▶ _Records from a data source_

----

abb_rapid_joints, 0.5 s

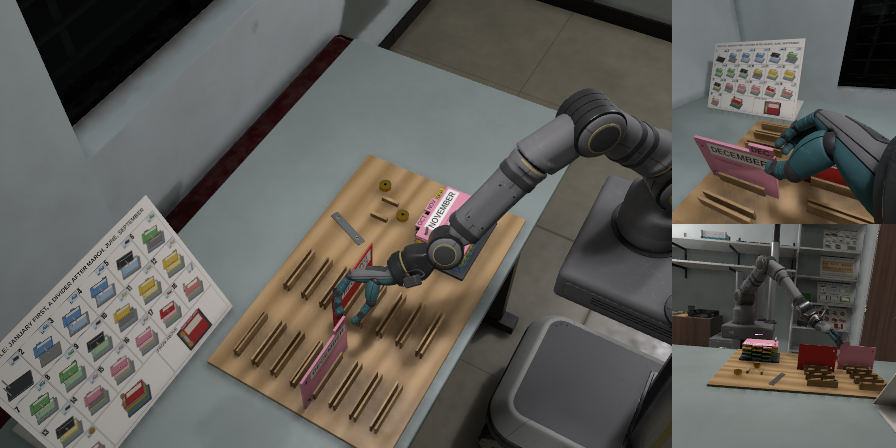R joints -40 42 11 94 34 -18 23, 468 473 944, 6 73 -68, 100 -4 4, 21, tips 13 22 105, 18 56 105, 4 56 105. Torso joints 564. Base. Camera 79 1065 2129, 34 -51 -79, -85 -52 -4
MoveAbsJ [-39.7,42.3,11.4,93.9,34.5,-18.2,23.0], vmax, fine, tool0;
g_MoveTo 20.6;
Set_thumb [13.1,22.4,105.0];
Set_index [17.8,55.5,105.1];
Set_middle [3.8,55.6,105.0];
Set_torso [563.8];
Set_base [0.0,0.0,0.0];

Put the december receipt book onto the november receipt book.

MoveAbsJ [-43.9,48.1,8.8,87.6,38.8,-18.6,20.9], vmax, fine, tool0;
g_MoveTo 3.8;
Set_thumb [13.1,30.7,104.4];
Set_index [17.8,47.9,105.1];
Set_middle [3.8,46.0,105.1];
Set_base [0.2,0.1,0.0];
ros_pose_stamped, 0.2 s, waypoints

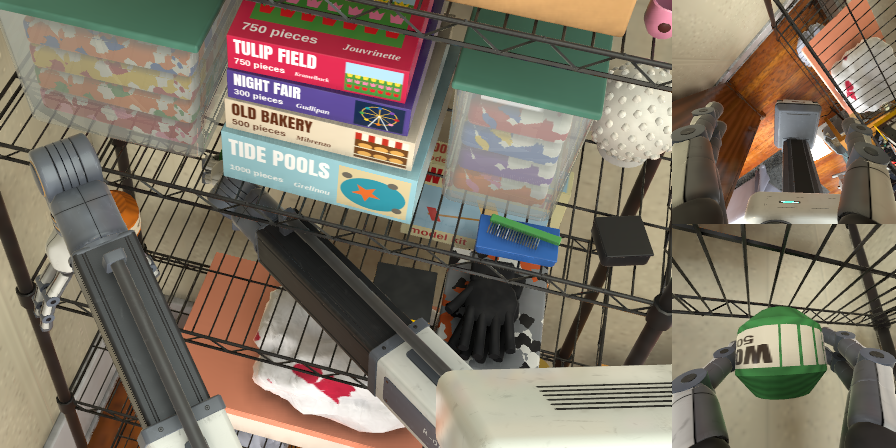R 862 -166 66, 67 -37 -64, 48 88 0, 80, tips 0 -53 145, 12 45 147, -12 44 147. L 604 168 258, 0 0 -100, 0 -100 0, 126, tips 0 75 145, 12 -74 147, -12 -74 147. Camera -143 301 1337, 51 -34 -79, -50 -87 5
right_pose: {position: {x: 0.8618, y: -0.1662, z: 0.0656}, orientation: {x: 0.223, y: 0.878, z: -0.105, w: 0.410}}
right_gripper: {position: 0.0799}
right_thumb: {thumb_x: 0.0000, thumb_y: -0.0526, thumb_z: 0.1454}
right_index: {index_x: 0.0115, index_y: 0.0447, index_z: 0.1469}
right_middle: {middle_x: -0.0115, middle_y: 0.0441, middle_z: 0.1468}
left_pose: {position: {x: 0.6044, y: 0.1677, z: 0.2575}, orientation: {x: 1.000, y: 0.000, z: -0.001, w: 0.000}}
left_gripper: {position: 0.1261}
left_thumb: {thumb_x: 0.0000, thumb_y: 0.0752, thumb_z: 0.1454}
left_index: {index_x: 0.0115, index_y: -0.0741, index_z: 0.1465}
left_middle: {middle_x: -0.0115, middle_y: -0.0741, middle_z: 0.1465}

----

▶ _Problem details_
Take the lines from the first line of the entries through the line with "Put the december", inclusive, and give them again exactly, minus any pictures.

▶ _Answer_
abb_rapid_joints, 0.5 s

R joints -40 42 11 94 34 -18 23, 468 473 944, 6 73 -68, 100 -4 4, 21, tips 13 22 105, 18 56 105, 4 56 105. Torso joints 564. Base. Camera 79 1065 2129, 34 -51 -79, -85 -52 -4
MoveAbsJ [-39.7,42.3,11.4,93.9,34.5,-18.2,23.0], vmax, fine, tool0;
g_MoveTo 20.6;
Set_thumb [13.1,22.4,105.0];
Set_index [17.8,55.5,105.1];
Set_middle [3.8,55.6,105.0];
Set_torso [563.8];
Set_base [0.0,0.0,0.0];

Put the december receipt book onto the november receipt book.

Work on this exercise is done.